Граф недолго думая пошёл в бар, там какие-то неприятные люди пьют пиво; в баре всегда есть неприятные люди, надо только присмотреться.
Сейчас неприятные люди его побьют, и можно будет снять побои.
Граф взял пиво и, проходя с этой кружкой, задел кого-то плечом, ему говорят: «Ты, блять, слепой?» – вроде достаточно, да?
Кружка была в правой, Граф левой зарядил вопрошавшему. Пиво в правой руке даже не расплескалось. Вопрошавший упал. Друзья вопрошавшего говорят: э, брат, всё нормально – извини его.
Вот что за день?..
Допил пиво, пошёл на улицу.

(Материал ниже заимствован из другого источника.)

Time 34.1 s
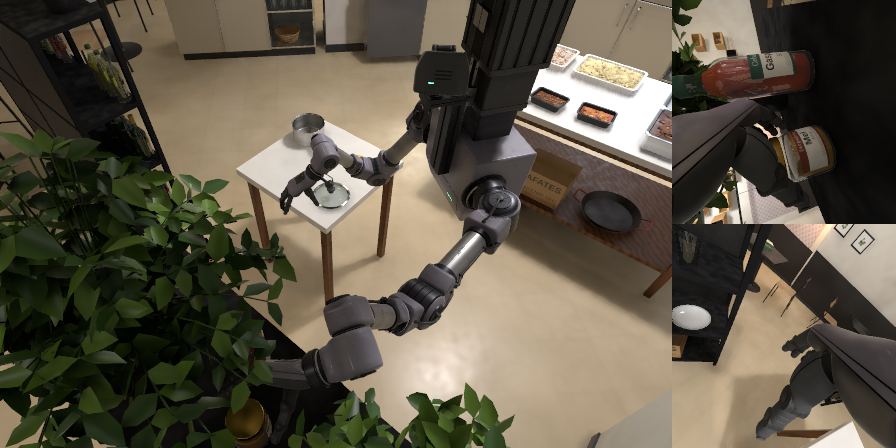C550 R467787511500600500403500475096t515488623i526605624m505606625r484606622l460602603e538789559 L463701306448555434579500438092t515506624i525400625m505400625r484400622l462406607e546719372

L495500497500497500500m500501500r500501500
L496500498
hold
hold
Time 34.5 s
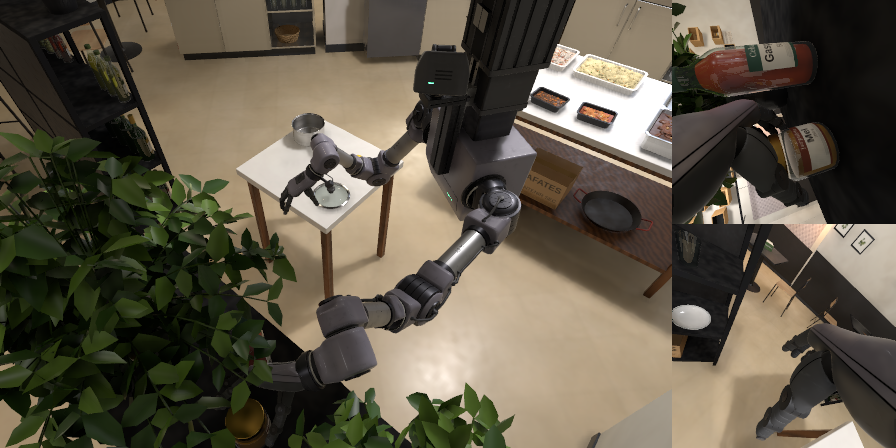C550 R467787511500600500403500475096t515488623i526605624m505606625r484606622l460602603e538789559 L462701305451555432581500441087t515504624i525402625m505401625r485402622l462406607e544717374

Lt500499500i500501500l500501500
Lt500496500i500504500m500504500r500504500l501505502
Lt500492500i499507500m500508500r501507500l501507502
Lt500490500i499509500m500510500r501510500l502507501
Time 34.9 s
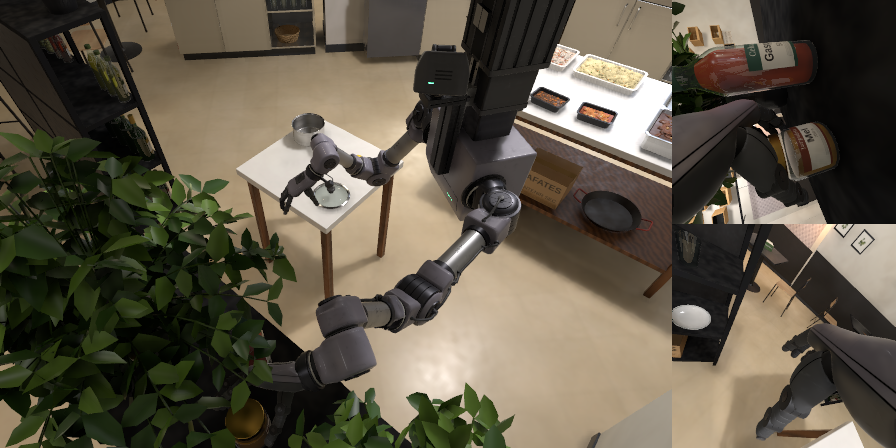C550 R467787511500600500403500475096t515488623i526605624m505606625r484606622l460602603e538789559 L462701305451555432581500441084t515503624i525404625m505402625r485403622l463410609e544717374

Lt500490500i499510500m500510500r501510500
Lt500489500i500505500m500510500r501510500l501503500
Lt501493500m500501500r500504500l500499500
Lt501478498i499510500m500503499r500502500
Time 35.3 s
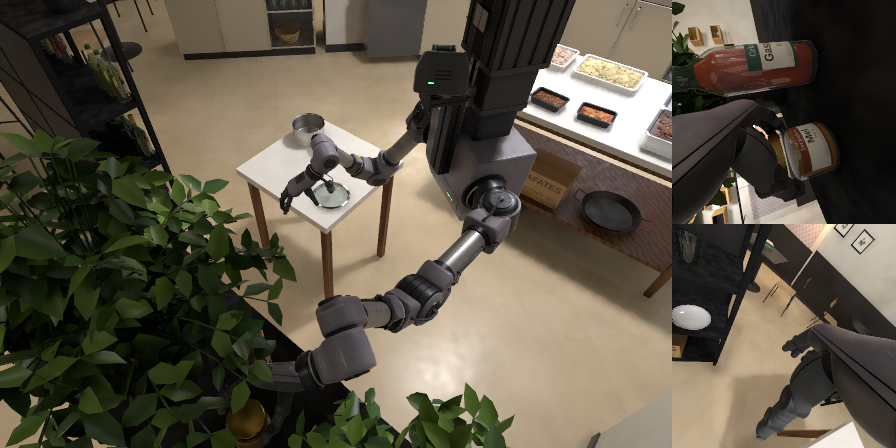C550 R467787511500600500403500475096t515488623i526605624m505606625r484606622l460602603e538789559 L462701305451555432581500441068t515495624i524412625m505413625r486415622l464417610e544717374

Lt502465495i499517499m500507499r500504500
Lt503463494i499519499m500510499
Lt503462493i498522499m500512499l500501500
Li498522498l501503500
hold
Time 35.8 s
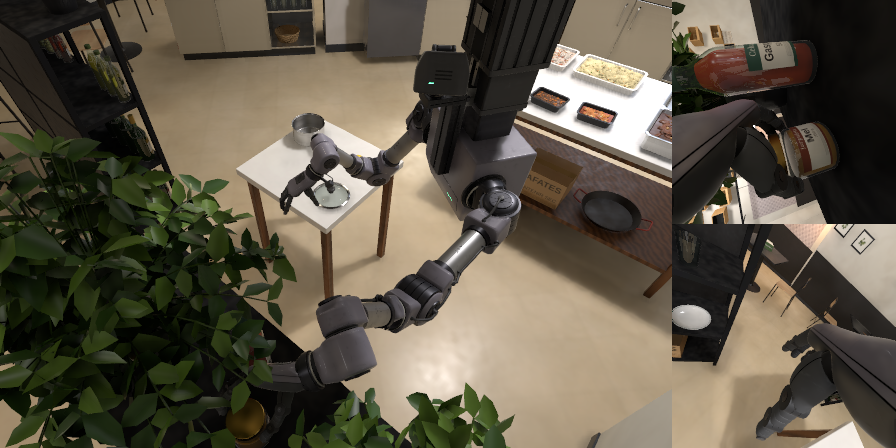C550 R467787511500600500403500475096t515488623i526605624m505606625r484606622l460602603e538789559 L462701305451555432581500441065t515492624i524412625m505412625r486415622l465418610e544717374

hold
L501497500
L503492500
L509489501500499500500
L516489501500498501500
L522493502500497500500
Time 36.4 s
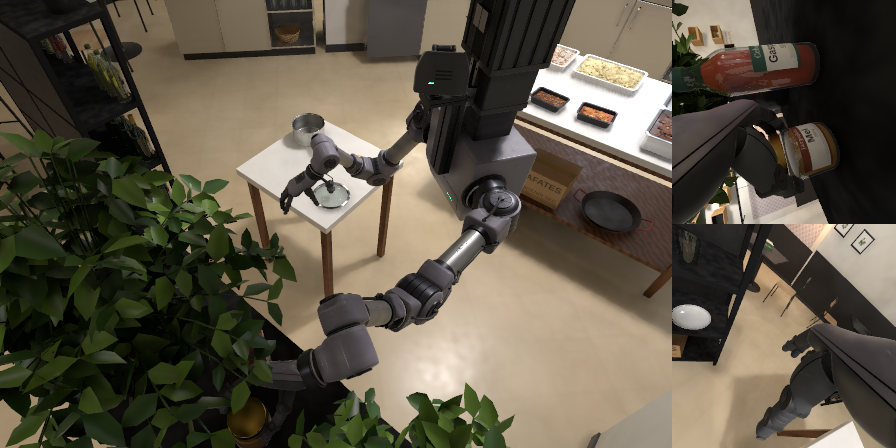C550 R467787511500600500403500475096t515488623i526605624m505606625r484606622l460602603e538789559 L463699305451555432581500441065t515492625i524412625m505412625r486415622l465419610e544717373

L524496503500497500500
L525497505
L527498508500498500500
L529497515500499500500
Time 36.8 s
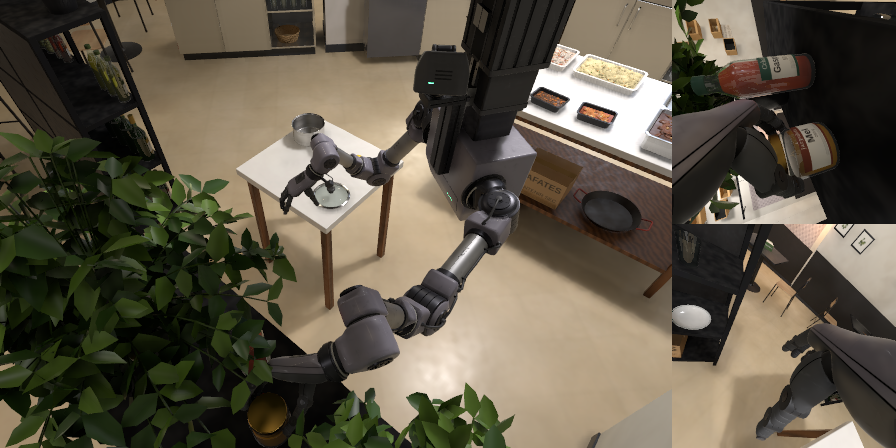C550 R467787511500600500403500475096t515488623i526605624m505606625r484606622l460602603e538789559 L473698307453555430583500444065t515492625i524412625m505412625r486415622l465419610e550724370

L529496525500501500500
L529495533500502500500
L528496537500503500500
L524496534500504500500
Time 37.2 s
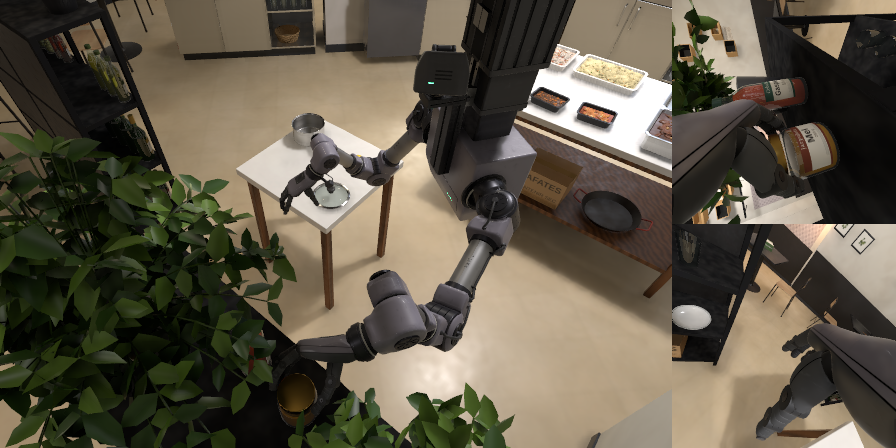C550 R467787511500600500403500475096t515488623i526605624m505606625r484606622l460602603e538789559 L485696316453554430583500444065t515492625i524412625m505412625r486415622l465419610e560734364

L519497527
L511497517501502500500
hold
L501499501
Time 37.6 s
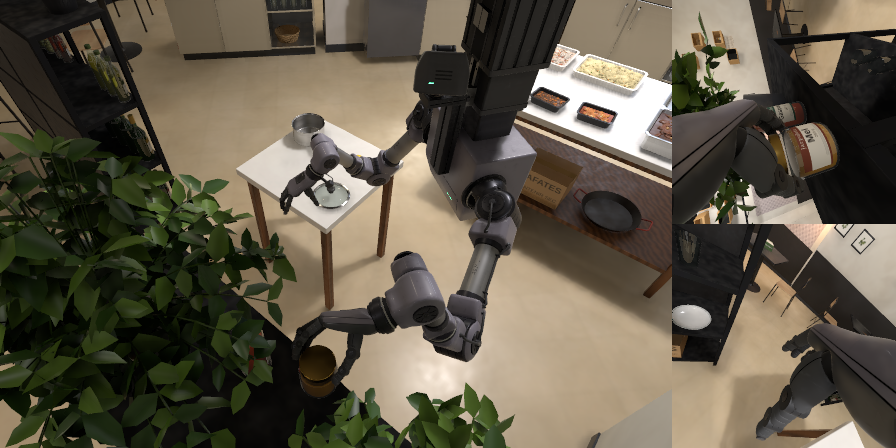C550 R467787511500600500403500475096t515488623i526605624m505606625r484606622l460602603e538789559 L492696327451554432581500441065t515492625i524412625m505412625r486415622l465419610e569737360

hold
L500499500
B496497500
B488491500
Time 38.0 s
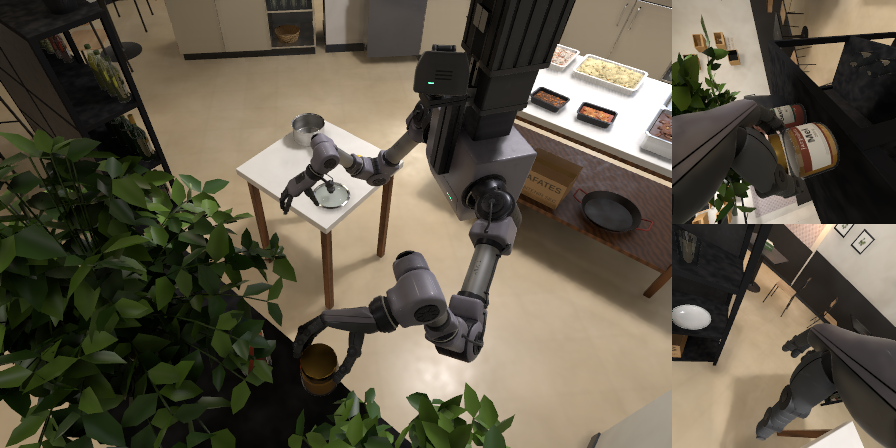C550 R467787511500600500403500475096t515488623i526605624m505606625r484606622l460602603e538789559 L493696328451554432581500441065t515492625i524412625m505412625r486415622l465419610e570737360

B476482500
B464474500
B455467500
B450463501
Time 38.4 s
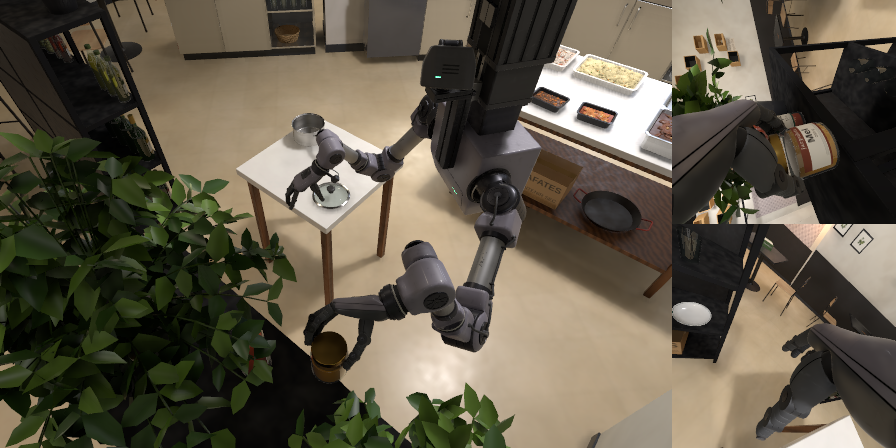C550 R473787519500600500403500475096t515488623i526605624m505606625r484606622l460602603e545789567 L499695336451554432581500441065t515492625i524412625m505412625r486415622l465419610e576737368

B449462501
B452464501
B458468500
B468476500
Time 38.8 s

До вечера искал: чтоб человек десять было, меньше – не резон. Нашёл-таки, сидят – зверьё, а не дети, только и ждут чтоб кого-то загрызть. Попросил мелочь – так они дали. Попросил закурить – снова дали. Как сговорились. Всю пачку сигарет в карман положил – смотрят, кривятся, но сидят на месте. Пока ботинки не попросил одного снять – терпели. Потом набросились – ну, еле-еле, кое-как, оставили побои.
Граф пошёл сдал свои побои, очень довольный. Потом, на другой день, вернулся к этим десятерым. Потом пересчитал. Нет, девять. Их было девять. Двое убежали, осталось семь. На семь голосов просили прощения, как птицы весенние.
Один из них служил в нашем батальоне, рассказывал мне эти истории. Граф слушал очень серьёзно, иногда поправлял.
Когда начался Майдан, отец Графа воспрял. Выступал на казачьем кругу, зажигая казаков, призывал их не посрамить честь казацкую.
Когда Майдан закончился, и пришла война, полетели самолёты, загрохотали танки, – отец сказал: «Кто-то должен остаться живым»; собрал вещи, жену, малое дитя, нажитое в новой семье, уехал в Россию.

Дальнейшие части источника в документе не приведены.